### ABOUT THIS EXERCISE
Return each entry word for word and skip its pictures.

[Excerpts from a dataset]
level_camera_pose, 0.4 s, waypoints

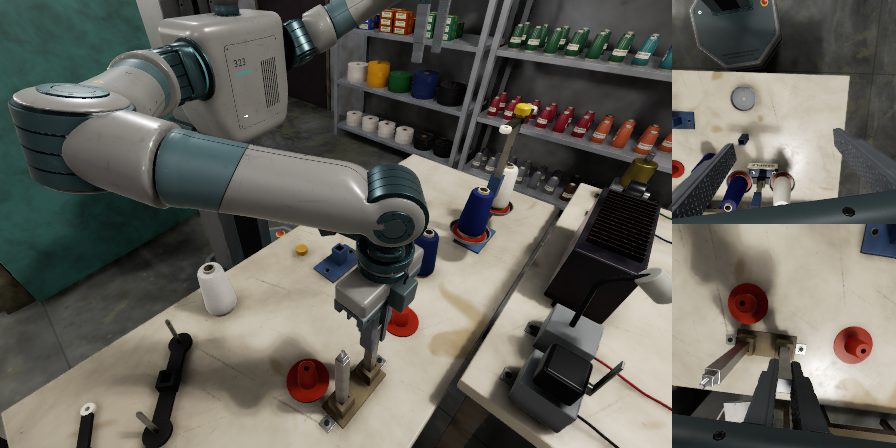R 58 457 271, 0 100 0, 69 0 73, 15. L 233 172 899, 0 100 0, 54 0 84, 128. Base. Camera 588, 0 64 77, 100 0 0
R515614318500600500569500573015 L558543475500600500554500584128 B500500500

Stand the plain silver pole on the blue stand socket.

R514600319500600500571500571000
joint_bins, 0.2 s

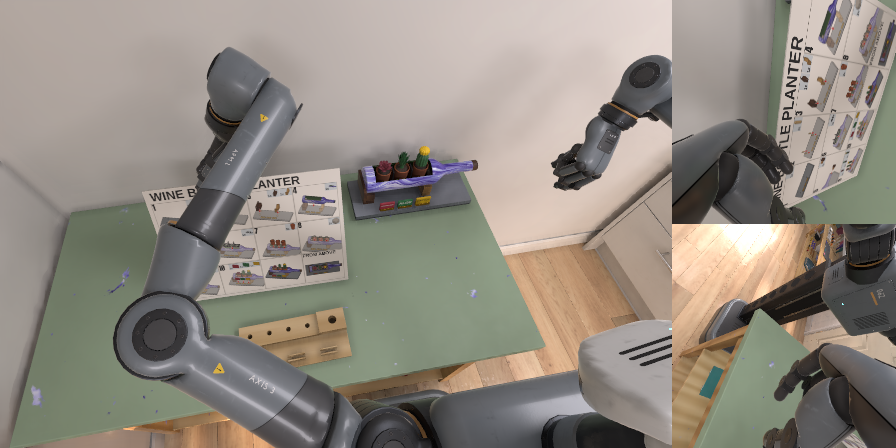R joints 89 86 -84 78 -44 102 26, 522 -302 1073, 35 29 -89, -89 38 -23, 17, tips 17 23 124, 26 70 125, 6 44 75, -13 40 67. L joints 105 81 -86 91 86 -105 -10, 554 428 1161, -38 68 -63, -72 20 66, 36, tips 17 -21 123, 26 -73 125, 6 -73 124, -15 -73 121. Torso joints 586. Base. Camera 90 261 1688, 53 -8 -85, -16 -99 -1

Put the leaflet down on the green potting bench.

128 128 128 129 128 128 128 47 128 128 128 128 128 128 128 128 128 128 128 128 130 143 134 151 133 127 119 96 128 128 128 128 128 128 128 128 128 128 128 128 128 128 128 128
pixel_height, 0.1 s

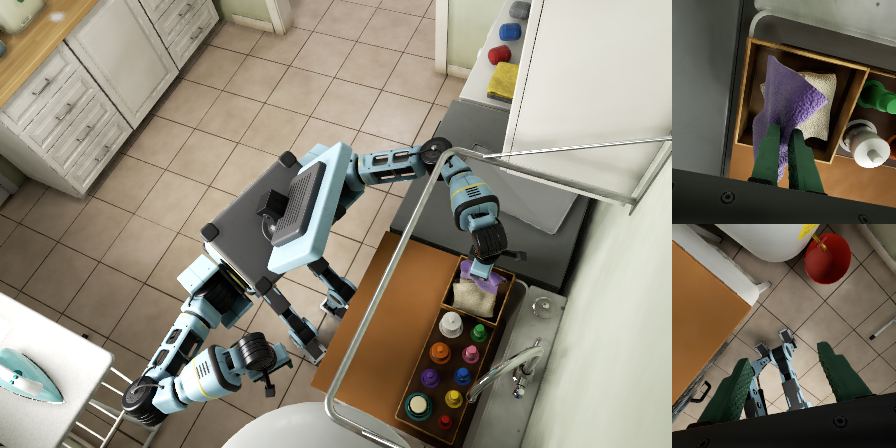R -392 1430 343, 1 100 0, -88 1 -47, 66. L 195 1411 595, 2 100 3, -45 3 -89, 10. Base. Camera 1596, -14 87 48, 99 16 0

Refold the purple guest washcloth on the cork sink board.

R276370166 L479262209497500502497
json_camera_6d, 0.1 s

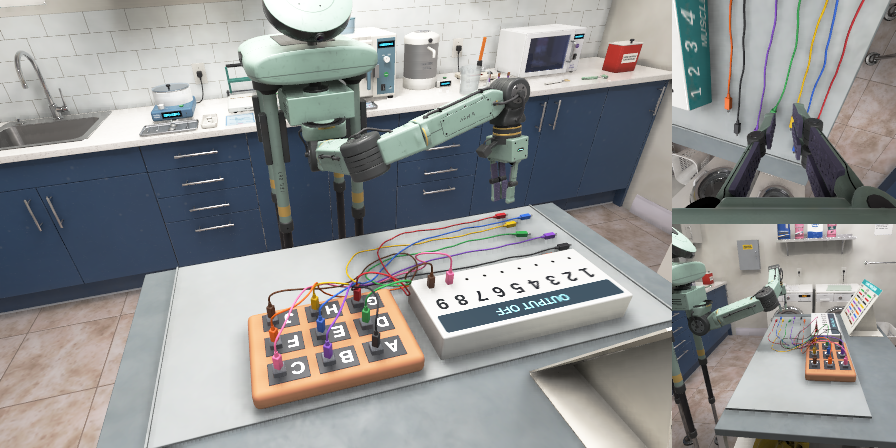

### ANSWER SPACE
level_camera_pose, 0.4 s, waypoints

R 58 457 271, 0 100 0, 69 0 73, 15. L 233 172 899, 0 100 0, 54 0 84, 128. Base. Camera 588, 0 64 77, 100 0 0
R515614318500600500569500573015 L558543475500600500554500584128 B500500500

Stand the plain silver pole on the blue stand socket.

R514600319500600500571500571000
joint_bins, 0.2 s

R joints 89 86 -84 78 -44 102 26, 522 -302 1073, 35 29 -89, -89 38 -23, 17, tips 17 23 124, 26 70 125, 6 44 75, -13 40 67. L joints 105 81 -86 91 86 -105 -10, 554 428 1161, -38 68 -63, -72 20 66, 36, tips 17 -21 123, 26 -73 125, 6 -73 124, -15 -73 121. Torso joints 586. Base. Camera 90 261 1688, 53 -8 -85, -16 -99 -1

Put the leaflet down on the green potting bench.

128 128 128 129 128 128 128 47 128 128 128 128 128 128 128 128 128 128 128 128 130 143 134 151 133 127 119 96 128 128 128 128 128 128 128 128 128 128 128 128 128 128 128 128
pixel_height, 0.1 s

R -392 1430 343, 1 100 0, -88 1 -47, 66. L 195 1411 595, 2 100 3, -45 3 -89, 10. Base. Camera 1596, -14 87 48, 99 16 0

Refold the purple guest washcloth on the cork sink board.

R276370166 L479262209497500502497
json_camera_6d, 0.1 s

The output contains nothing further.